Table 1 reports a number of applications of Nd:YAG lasers in surgery.
Hepatocellular carcinoma (HCC) and liver metastases were the most commonly treated cancers by Nd:YAG lasers. These treatments are performed with low power, measured in Watts, and the time of treatment, measured in minutes (e.g., 5 W and 6–12 min [20]). Laser power can be increased to 30 W–40 W with cooled applicators [41]. Different groups used this laser for liver metastases [21] with good results in terms of survival rate and complications [23,24,25,26]. Large liver metastases have been treated with modified techniques consisting of “pull back” of the applicator or the use of multiple applicators [22].
Premalignant lesions and early stages of penile cancer carcinoma have been treated since the 1980s. The indication for the use of LA in this clinical setting is superficial penile cancer (either Tis or T1 disease). Contraindications to laser therapy include tumors with >6 mm depth invasion and T2 tumors [42]. Recently several studies focused on the efficacy of Nd:YAG lasers on penile cancer [29,30] and on the combination of Nd:YAG and CO2 lasers [27,28], with good results in terms of local recurrence and satisfaction after the treatment, as well as good functional and cosmetic outcomes [27,43].
During the 1980s and 1990s, bladder cancer was treated by Nd:YAG lasers with high power and short time pulses [31,33,34,44]. The main risk is the perforation of the bowel or bladder [45], in particular at high laser power (>50 W) [46], although this has also been reported at 35 W [32]. This laser has been also used for the ablation of cervical lymph node metastases from papillary thyroid carcinoma with good results in terms of technical success (100% of the lymph nodes) and on complications (there were no major complications) [40]. Despite promising results, the use of Nd:YAG lasers on the treatment of bladder cancer has been abandoned, with the introduction of alternative lasers (see below).
Nd:YAG LA has been used as palliative treatments for several other cancers, e.g., colorectal [47,48], pancreas neuroendocrine tumors [39], lung [35,49], glioblastoma [36], osteoid osteoma [37], renal [38], ureteral tumors [50], and breast cancer [51]. These uses have generally been delivered at power settings of 5 W and a few minutes of application, or at high (50 W) power with short pulses of 1–3 s.
The Ho:YAG laser operates in pulsed mode at a wavelength of 2100 nm.
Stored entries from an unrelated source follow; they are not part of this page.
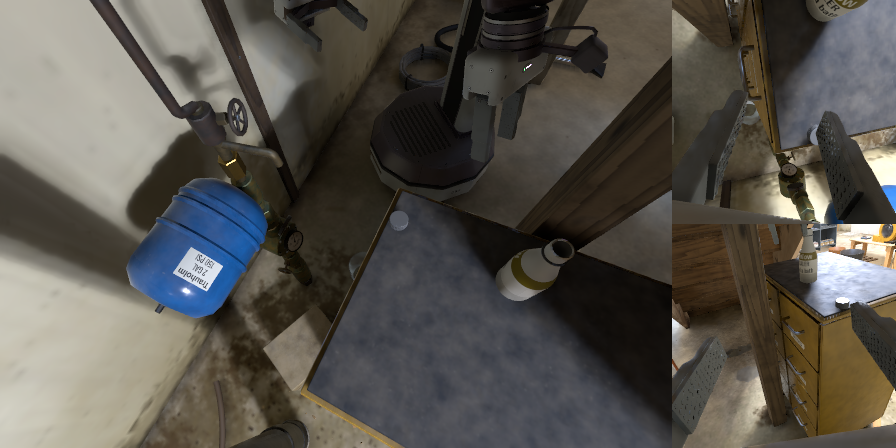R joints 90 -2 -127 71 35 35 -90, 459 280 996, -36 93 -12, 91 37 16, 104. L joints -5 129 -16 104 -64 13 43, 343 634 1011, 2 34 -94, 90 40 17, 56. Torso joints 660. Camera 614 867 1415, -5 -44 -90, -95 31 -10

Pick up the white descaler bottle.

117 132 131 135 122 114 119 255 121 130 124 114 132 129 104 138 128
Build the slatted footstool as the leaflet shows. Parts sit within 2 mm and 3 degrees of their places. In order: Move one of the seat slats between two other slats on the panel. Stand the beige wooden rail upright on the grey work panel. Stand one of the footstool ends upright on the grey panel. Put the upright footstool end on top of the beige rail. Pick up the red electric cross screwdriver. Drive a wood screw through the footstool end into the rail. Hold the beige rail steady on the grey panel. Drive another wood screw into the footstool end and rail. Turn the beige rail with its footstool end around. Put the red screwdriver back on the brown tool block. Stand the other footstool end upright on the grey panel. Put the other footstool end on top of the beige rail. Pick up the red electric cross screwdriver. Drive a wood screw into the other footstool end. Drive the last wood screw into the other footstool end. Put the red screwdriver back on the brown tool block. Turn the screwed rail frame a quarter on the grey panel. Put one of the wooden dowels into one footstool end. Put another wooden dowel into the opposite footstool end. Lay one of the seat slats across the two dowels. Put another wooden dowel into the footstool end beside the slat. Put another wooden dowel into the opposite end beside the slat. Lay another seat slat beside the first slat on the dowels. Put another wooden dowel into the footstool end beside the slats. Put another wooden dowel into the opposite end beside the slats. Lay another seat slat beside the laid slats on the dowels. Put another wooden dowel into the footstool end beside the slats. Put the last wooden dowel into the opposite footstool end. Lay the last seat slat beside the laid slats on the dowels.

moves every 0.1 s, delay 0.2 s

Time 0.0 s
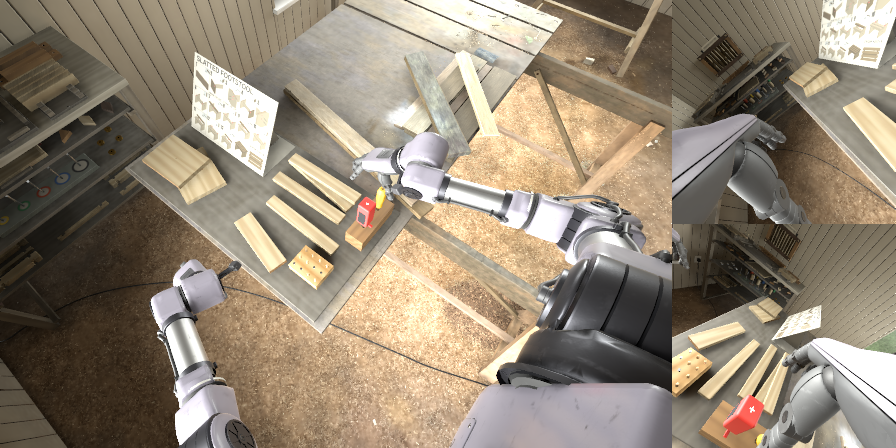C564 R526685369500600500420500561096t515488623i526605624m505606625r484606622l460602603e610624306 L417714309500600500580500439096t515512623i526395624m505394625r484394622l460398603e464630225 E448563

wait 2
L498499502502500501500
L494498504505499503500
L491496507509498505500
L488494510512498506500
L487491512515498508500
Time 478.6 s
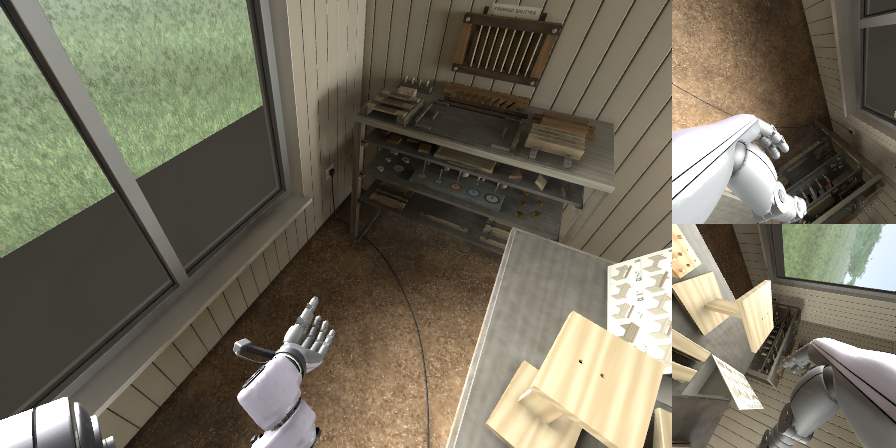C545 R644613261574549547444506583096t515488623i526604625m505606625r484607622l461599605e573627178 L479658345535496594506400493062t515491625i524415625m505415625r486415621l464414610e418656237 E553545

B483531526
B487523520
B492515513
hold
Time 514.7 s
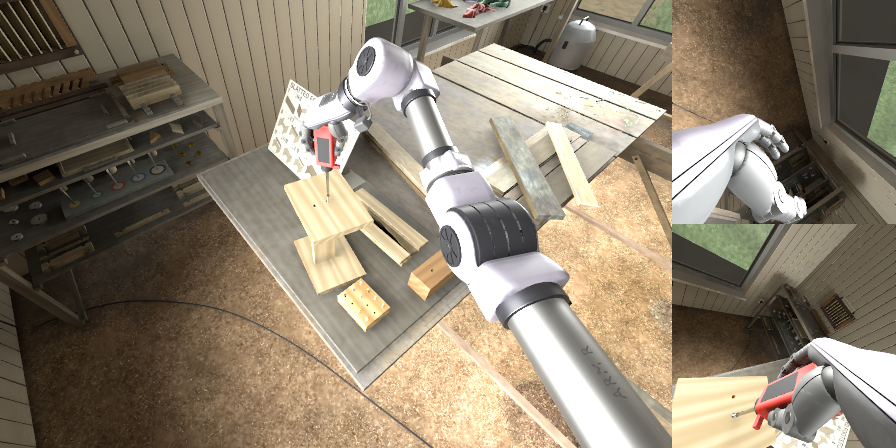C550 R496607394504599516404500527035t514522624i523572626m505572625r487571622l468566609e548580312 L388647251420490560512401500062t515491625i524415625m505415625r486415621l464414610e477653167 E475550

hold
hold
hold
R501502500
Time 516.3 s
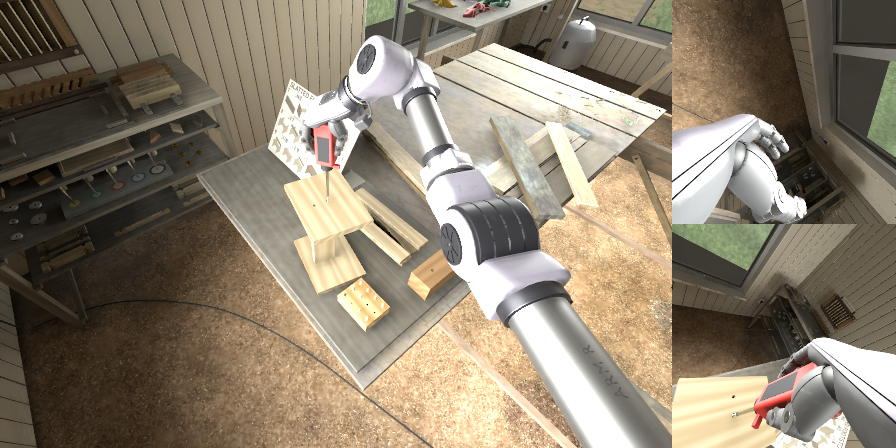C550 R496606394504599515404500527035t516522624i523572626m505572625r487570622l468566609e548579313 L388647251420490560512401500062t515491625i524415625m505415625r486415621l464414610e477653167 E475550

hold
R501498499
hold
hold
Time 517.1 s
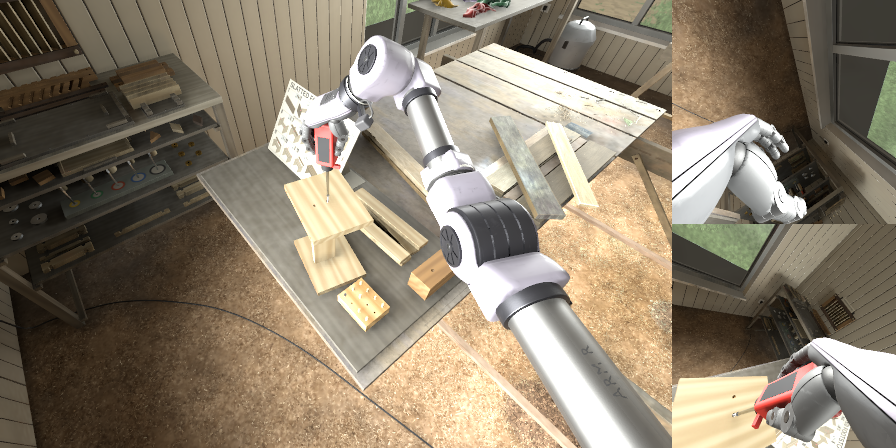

Since the 1990s, it has replaced the Nd:YAG laser for the treatment of superficial bladder cancer [52,53]. Treatments are performed at different frequencies (5 Hz–40 Hz), energy per pulse (0.5 J–2.2 J), and power (4 W–40 W) [52,53,54,55,56,57,58,59,60,61], and show peri- and post-operative complication rates lower when compared to conventional transurethral resection (Table 2). In urology, this laser has also been employed to treat upper urinary tract tumors with settings similar to the ones employed during bladder ablation [62].
Laser diodes are replacing the Nd:YAG laser because they are more compact and portable (weighting less than 10 kg), less expensive, and deliver wavelengths between 800 nm and 980 nm with tissue penetration similar to that obtained by Nd:YAG lasers. Diode lasers have been largely employed on prostatic tumors with very good results in terms of complications and tumor recurrence (Table 3). The treatment is performed at different wavelengths (805 nm, 830 nm, or 980 nm) and the amount of damaged tissue is controlled with ultrasound, with temperature monitoring by fluoroptic thermal probes [63,64,65].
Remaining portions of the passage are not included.